Skip to content

markets

One row per Polymarket market (a "market" is a single question with one or more outcome tokens). Cleaned metadata: classifier-derived category, fee flags, resolution outcome, and lifecycle timestamps.

Layout

Path Format
markets.parquet Single parquet file

Load

import polars as pl
markets = pl.read_parquet("markets.parquet")
from datasets import load_dataset
markets = load_dataset("vgregoire/polymarket-users", "markets")

Schema

Column Type Description
market_id int64 Market identifier (matches predictions.market_id and trades.market_id)
question str Market question text as displayed on Polymarket
category str Canonical category (one of Sports, Crypto, Finance, Politics, Tech, Culture, Weather, or Untagged).

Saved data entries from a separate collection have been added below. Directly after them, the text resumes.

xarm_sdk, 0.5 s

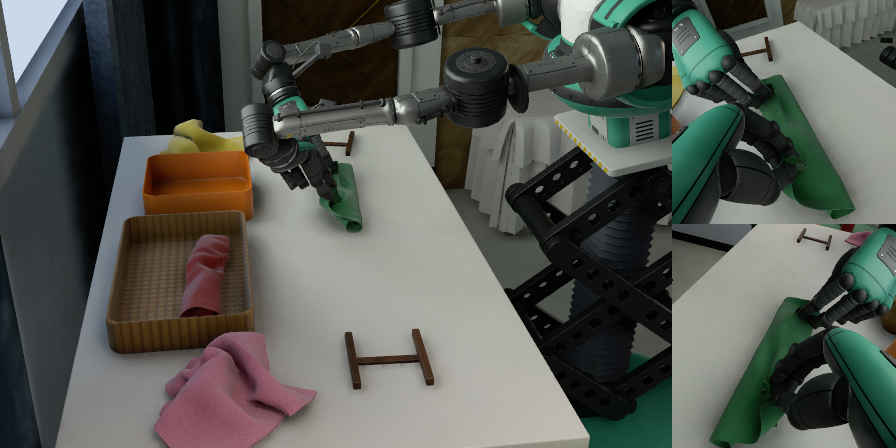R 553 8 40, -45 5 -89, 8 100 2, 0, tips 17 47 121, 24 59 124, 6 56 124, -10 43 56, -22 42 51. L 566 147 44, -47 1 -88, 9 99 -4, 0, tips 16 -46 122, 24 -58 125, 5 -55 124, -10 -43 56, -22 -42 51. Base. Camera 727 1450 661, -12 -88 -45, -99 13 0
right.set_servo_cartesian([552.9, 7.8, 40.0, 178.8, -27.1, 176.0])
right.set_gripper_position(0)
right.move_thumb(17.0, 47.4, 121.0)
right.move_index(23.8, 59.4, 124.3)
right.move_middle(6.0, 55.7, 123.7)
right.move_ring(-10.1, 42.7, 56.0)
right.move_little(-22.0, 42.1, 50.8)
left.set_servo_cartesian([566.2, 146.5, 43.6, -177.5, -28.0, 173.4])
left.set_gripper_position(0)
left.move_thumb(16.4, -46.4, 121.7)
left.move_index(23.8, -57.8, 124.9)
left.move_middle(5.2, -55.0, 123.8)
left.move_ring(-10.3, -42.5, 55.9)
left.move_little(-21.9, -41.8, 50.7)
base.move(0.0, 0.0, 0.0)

Tag-based mapping inherited from the parent event
category_original str Original Polymarket platform tag before mapping to the canonical set
event_id str Parent event identifier (matches events.event_id)
outcome_yes bool True for binary markets where this row represents the "Yes" side
market_start_time datetime[ns, UTC] Trading start time
close_time datetime[ns, UTC] When trading closed (resolution time when settled)
expiration_time datetime[ns, UTC] Scheduled expiration / settlement time
can_close_early bool Whether the market is allowed to close before its scheduled expiration
taker_base_fee int64 Taker base fee in basis points (0 before the Q4 2024 fee introduction)
has_fee bool Convenience flag: True iff taker_base_fee > 0

Untagged markets

Markets whose original Polymarket tag did not map to one of the seven canonical categories are kept with category = "Untagged". They are not dropped from markets or trades, but are excluded from the per-category PnL tables.